A product granted a temporary use authorisation is not a licensed product in regulatory terms. Its permitted use is authorised for a fixed period and the product remains subject to any conditions stipulated by the MHRA. However, it must also be stressed that in this context, ‘unlicensed’ does not mean ‘untested’. Indeed, citing the example of the Pfizer and BioNTech approval, the scale of that clinical trial was vast and involved in excess of 43,000 trial subjects with a reported efficacy of 95% in preventing mild to severe COVID-19 disease (based on the results from the phase III study).
Under EU law, Directive 2001/83/EC (the 'Medicines Code') contains rules that shield marketing authorisation holders, manufacturers and health professionals from civil liability arising from the use of an unauthorised medicinal product, or from the use of a product otherwise than in accordance with its authorisation, when such use is by the licensing authority in response to (among other things) the spread of pathogens.
The public policy rationale behind this principle is to provide a legal protection against exposure to litigation for companies who are willing to innovate into the development and manufacture of vaccinations to tackle global health threats such as COVID-19. The principle established under Article 5(3) of the Medicines Code was implemented into UK law by Regulation 345 of the HMRs. However, the exemption does not extend to the risks posed by defective products. In a UK context, a manufacturer would still hold liability for a defective product that meets the conditions under section 2 of the Consumer Protection Act 1987.

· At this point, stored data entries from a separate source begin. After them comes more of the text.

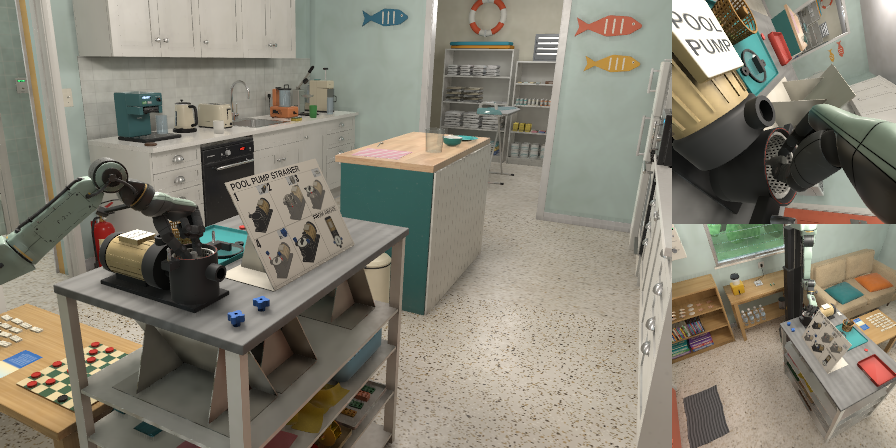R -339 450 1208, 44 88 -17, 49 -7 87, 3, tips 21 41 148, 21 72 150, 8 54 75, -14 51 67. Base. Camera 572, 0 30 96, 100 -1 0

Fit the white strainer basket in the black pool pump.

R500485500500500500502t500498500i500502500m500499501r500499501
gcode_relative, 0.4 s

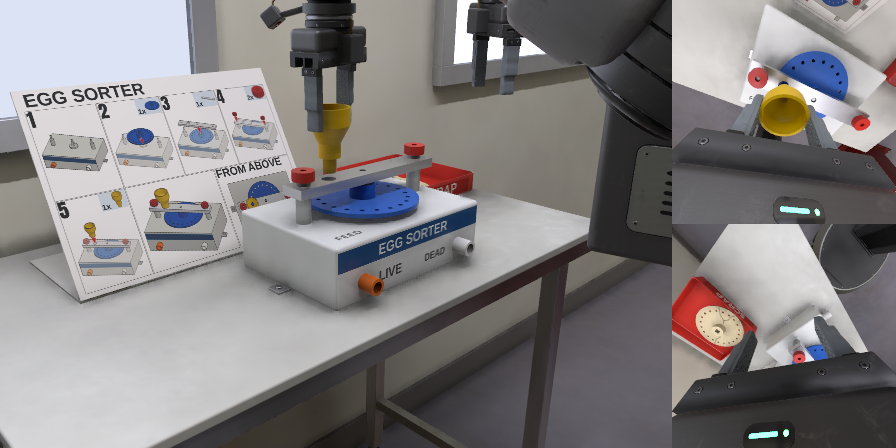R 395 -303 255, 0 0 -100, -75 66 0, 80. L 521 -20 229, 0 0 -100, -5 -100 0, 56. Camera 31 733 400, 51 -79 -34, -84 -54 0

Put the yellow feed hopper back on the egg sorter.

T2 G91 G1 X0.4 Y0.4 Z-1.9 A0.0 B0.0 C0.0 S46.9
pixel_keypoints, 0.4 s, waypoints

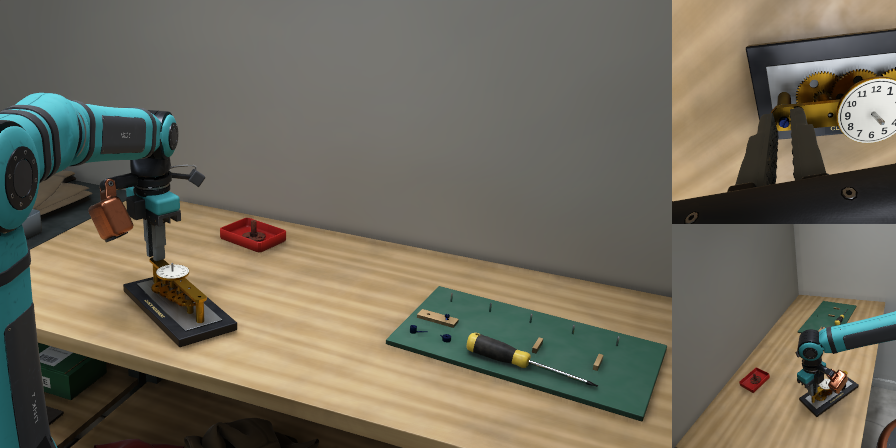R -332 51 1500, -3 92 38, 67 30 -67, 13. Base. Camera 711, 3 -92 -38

Why was the Pfizer – BioNTech vaccine approved by the MHRA (not the EMA)?
The UK formally withdrew from the EU on 31 January 2020 but EU law continues to apply to the UK during the Brexit transition period until 31 December 2020. Until the end of this period only the EMA can grant licences for COVID-19 vaccines. However, the above-mentioned 2020 Regulations create the mechanism through which the MHRA could grant the temporary use authorisation for the Pfizer and BioNTech vaccine.
It should also be noted that on 1 December 2020, Pfizer and BioNTech submitted their application for conditional marketing authorisation for their COVID-19 vaccine to the EMA. The assessment will proceed under an accelerated timeline and a marketing authorisation opinion could be issued within a matter of weeks. This expedited approval is possible because the EMA has operated a rolling review approach to expedite vaccine approval during the COVID-19 pandemic.